Hertzsprung-Russell diagram of the models with variations in the physical ingredients (diffusion, electronic screening, and opacities) for HD140283.

The effects of microscopic diffusion were tested by varying the coefficient, D, and exponent, n, of Eq. (1). In Fig. 3, these models are shown as ‘HD140283-Dn’ with n the various exponent value we chose and the reference, noted ‘HD140283’, one being n = 1.3 following prescriptions aiming at reproducing the behaviour of stellar models including angular momentum transport by the magnetic Tayler instability. As mentioned above, various efficiencies have been inferred in the past. By varying the simple parametric formulation used here, we can assess the impact of the efficiency of turbulence on the inferred age. Almost all tracks pass the box of the observational constraints in the Hertzsprung-Russell diagram. We find that the surface chemical composition inferred from spectroscopy and the interferometric radius can be reproduced simultaneously. Therefore, the solution found by SPInS is not strongly affected by the variations we considered. We find very small changes in the age of the model, which are mostly due to a similar efficiency of the turbulent transport coefficients. Despite the variations in the exponent in Eq. (1), this effect as also been described for solar models (e.g. Buldgen et al. 2024, for a recent discussion).

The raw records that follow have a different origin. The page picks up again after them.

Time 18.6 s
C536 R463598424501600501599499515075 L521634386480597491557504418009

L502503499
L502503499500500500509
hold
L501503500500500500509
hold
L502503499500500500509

To test the impact of the opacities, models were calculated using OPLIB opacities (Colgan et al. 2016) instead of OPAL for the solar-scaled solution5. They use a different framework to compute the interaction between high-energy radiation and the stellar plasma (see Buldgen et al. 2019b, for a detailed comparison in solar models). Similar to what was found in the previous test for microscopic diffusion, this model reproduced the constraints within 1σ without the need to change its initial mass or chemical composition. The age found using the OPLIB opacities is 13.70 Gy, which is ≈0.4 Gy younger than the age found using OPAL. This means that a change in radiative opacities in the bulk of the radiative region (here a lowering due to the intrinsically lower opacity in high temperatures of OPLIB compared to OP and OPAL) might be a relevant candidate that reduces the age of HD140283.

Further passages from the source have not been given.